Bergdahl allegedly left his post with little more than a few provisions and his knife, leaving behind his rifle, helmet and other essentials. It was initially reported that he was captured after lagging behind on a foot patrol, angering fellow soldiers in his unit, said Nathan B. Bethea, a former Army captain who was in Bergdahl’s battalion. Soldiers were told not to talk about what happened and came to distrust how the government was handling the case, he said.
“You get a broad spectrum of opinion, but I think the one thing you see over and over is that they want this case to go forward without any further delays,” Bethea said of his fellow soldiers. “They want to see it go forward without any intentional setbacks, either by the defense or people in the Army who just want to see this go away.”
The case will most likely head to trial because of the amount of evidence against Bergdahl and the military’s desire to not look like it is going easy on him, said Geoffrey Corn, a former Army lawyer and a professor at South Texas College of Law in Houston. The arguments in court will likely focus heavily on what Bergdahl was thinking when he disappeared, he said.
“I think the real fight will be over what was his state of mind when he left the base,” Corn said. Prosecutors, he said, must show Bergdahl “knew he was putting his unit in danger and knew he was abandoning his combat outpost without the willingness to defend himself.”
If the case progresses to a court-martial, Bergdahl’s lawyers will need to take great care in screening potential jury members to make sure they are impartial, considering the amount of attention the case has received, said Charles W. Gittins, a former military lawyer and career defense counsel. Abrams, the convening authority for the case, would select the service members on a panel that would decide Bergdahl’s fate and recommend a verdict and sentence.
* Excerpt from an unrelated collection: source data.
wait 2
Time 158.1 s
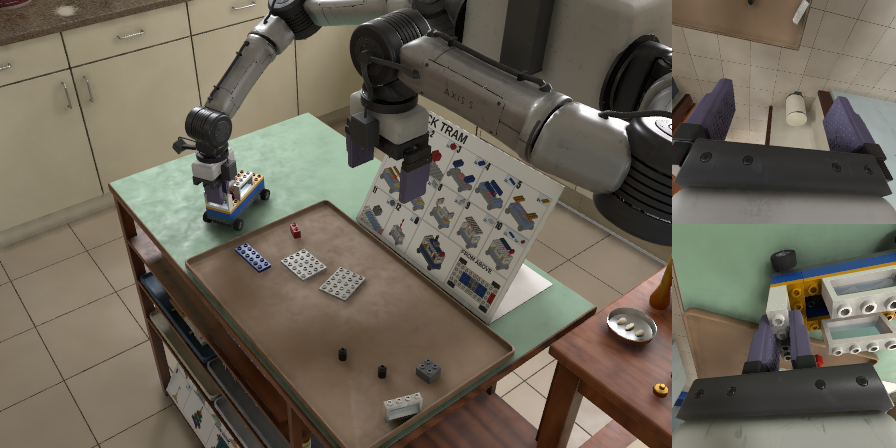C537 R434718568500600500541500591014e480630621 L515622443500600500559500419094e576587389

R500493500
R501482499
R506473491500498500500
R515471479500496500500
“You want to get the member talking and get him to tell you everything he remembers about the case,” Gittins said. “The military tends to be a pretty homogeneous group. You don’t tend to get a lot of outliers.”
Gittins and Eric Montalvo, a former Marine Corps lawyer, said the case also could be complicated by the use of the misbehavior before the enemy charge, which rarely has been used in modern times. Desertion cases are frequently prosecuted by the military, but the other charge Bergdahl faces has rarely come before modern military judges or appellate courts, Montalvo said.
“To charge that and try to prove that up, I don’t know why they would do that,” Montalvo said. “It just doesn’t make sense. It gives you Mount Everest to climb for no good reason.”
Corn disagreed, saying that if the Army can prove Bergdahl deserted, it should not be difficult to also show that he put his fellow soldiers in a dangerous situation. Given the time he already has spent in captivity, however, it is hard to picture the military imprisoning him for years to come, he added.
If found guilty, “it’s inconceivable to me that he would get anything close to life in prison,” Corn said. “I would be surprised if he got even a couple years in jail.”